Child overrides just the learning rate:

-- extends 'projects/lm_training_project.yaml'

[optimizer]
    == super()
    lr: 1.0e-3

This works because of how YAML handles duplicate keys: when a key appears more than once in a mapping, the last value wins. The == super() directive first emits the parent block (including lr: 1.0e-4), then the child appends lr: 1.0e-3, which overrides the earlier value. This pattern is used extensively throughout the template library.

Note that this approach works well for overriding values at the top level of a block. When you need to override something nested more deeply, it is often better to factor that part into its own block, define it with a YAML anchor (&name), and reference it via an alias (*name). This gives the child template a clean override point without having to restate the surrounding structure.

Replacing a block¶

When you need to change more than a few values, you can replace a block entirely by omitting == super():

-- extends 'projects/lm_training_project.yaml'

[optimizer]
optimizer: &optimizer !partial:forgather.ml.optim:Adafactor
    lr: 1.0e-3

Inline template definitions¶

Jinja2 does not support multiple inheritance. If your template extends one parent and includes content from a template that extends a different parent, you cannot directly override blocks from the included template. The workaround is to create a separate template file that performs the override, then include that.

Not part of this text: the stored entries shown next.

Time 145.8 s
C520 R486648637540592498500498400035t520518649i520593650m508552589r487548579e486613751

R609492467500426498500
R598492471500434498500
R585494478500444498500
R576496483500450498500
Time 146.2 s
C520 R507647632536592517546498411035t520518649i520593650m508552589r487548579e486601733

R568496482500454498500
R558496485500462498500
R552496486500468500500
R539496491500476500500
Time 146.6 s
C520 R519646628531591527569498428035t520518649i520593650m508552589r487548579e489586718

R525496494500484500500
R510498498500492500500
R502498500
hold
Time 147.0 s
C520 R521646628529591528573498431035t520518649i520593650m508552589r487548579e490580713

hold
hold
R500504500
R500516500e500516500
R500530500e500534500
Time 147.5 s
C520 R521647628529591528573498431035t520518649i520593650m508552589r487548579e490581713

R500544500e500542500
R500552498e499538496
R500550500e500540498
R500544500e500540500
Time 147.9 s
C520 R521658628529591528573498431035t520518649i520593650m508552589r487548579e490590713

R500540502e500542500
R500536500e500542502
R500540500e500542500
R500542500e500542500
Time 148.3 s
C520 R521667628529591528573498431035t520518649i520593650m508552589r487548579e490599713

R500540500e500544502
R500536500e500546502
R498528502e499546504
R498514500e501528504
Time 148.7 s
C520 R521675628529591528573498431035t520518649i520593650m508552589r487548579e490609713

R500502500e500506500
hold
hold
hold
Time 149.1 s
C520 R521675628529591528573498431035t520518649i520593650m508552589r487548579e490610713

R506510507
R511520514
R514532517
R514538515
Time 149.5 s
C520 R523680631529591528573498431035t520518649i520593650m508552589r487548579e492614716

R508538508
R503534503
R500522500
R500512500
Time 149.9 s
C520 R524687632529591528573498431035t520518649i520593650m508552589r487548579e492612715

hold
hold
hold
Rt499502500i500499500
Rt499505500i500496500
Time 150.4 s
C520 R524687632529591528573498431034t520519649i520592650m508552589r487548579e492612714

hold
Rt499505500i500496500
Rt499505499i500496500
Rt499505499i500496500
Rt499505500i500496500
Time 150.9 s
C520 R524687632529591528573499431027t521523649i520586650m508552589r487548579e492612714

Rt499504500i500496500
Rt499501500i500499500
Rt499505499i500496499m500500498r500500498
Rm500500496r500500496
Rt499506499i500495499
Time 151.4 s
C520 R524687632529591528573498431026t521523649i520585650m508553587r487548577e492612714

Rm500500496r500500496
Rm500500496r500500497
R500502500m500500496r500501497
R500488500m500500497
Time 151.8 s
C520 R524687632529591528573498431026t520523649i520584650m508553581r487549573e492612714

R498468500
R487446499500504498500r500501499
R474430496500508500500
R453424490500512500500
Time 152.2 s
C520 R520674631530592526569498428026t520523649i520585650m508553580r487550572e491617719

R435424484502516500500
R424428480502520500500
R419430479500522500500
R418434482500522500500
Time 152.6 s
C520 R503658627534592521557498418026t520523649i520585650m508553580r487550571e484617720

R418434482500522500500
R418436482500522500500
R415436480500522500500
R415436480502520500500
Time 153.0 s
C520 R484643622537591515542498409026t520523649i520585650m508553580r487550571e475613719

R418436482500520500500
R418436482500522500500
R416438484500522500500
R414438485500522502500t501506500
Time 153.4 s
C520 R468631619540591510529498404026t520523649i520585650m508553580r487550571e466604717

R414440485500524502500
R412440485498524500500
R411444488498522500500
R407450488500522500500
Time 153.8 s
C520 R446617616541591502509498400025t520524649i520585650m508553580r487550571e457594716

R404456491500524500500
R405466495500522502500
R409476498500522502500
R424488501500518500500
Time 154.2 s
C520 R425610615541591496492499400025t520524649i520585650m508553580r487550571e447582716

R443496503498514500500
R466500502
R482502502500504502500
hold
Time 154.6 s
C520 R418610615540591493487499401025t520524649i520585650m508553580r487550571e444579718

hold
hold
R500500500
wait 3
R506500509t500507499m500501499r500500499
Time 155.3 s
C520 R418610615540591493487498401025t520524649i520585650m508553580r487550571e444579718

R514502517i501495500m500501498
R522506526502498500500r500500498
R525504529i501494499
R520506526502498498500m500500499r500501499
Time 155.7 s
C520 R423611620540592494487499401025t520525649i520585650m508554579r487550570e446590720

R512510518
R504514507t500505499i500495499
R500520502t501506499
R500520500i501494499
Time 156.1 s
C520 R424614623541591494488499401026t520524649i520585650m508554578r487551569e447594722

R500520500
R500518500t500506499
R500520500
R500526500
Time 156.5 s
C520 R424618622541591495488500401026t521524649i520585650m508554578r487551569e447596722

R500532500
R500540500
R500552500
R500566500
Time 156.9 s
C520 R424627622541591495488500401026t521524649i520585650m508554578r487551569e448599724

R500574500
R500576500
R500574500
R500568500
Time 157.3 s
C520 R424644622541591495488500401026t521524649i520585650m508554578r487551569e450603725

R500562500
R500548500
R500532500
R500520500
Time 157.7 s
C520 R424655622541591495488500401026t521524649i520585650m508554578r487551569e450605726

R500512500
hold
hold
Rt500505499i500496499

Inline template definitions avoid the need for that extra file. A single config file can contain multiple sub-templates, separated by a header line:

## Main template
-- extends 'projects/lm_training_project.yaml'

[construct_new_model]
    -- include 'project.model_config'

#-------------------- project.model_config --------------------
## This is an inline sub-template named 'project.model_config'
-- extends 'models/llama.yaml'

[model_config]
    == super()
    hidden_size: 512

The separator line (#--- name ---) splits the file into independently addressable templates. The main template can -- include or -- extends the sub-template by name. This keeps related configuration in one file while working around Jinja2's single-inheritance constraint.

This pattern is used extensively in project configurations -- particularly for model definitions, where the model template chain has a different parent than the training template chain.

For a complete syntax reference, see Configuration Syntax.

Trainers¶

Forgather provides a hierarchy of trainer classes for different training scenarios:

Trainer	Use case
`Trainer`	Single-GPU or basic distributed training
`AccelTrainer`	Multi-GPU via HuggingFace Accelerate
`DDPTrainer`	DistributedDataParallel
`PipelineTrainer`	Pipeline parallelism (split model across GPUs)

All trainers share the same callback system, checkpoint coordination, and configuration interface. The trainer is selected in the configuration template -- switching from single-GPU to pipeline parallel is a template change, not a code change.

For the complete list of training arguments (batching, compile, checkpointing, memory, DDP, pipeline, ...) and each trainer class's constructor parameters, see the Trainer Options Reference.